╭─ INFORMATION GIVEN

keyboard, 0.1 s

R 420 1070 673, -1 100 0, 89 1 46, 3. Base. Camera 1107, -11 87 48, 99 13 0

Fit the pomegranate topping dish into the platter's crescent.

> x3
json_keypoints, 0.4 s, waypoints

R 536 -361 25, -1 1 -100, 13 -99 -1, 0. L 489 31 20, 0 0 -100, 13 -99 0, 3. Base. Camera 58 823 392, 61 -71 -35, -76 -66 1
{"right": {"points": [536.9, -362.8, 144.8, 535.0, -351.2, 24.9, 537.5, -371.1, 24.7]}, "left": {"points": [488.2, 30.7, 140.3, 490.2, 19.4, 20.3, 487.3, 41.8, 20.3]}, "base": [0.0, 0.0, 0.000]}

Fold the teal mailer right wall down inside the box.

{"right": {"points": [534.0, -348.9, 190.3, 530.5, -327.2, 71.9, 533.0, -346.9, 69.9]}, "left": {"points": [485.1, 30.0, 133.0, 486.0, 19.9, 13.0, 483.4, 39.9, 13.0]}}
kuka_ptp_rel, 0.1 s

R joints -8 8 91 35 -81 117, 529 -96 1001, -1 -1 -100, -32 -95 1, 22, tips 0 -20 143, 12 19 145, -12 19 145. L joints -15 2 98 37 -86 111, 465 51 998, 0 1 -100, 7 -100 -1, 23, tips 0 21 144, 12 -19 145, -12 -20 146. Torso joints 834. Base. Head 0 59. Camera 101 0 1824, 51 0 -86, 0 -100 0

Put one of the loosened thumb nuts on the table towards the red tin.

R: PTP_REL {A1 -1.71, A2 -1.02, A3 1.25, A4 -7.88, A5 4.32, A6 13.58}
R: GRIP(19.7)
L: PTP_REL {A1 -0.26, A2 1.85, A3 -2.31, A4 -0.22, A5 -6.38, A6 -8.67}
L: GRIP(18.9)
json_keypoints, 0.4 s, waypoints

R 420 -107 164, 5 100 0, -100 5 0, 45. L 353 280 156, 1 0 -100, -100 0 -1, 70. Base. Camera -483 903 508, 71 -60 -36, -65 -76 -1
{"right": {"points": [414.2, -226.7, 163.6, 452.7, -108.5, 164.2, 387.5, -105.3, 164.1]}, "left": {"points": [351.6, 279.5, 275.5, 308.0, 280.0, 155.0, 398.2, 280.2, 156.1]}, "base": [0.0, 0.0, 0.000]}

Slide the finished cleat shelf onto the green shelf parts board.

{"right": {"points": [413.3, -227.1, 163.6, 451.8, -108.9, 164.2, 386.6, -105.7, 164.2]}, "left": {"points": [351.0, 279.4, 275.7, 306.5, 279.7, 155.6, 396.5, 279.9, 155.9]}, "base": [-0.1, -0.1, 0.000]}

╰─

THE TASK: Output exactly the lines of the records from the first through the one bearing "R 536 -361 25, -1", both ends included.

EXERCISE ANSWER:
keyboard, 0.1 s

R 420 1070 673, -1 100 0, 89 1 46, 3. Base. Camera 1107, -11 87 48, 99 13 0

Fit the pomegranate topping dish into the platter's crescent.

> x3
json_keypoints, 0.4 s, waypoints

R 536 -361 25, -1 1 -100, 13 -99 -1, 0. L 489 31 20, 0 0 -100, 13 -99 0, 3. Base. Camera 58 823 392, 61 -71 -35, -76 -66 1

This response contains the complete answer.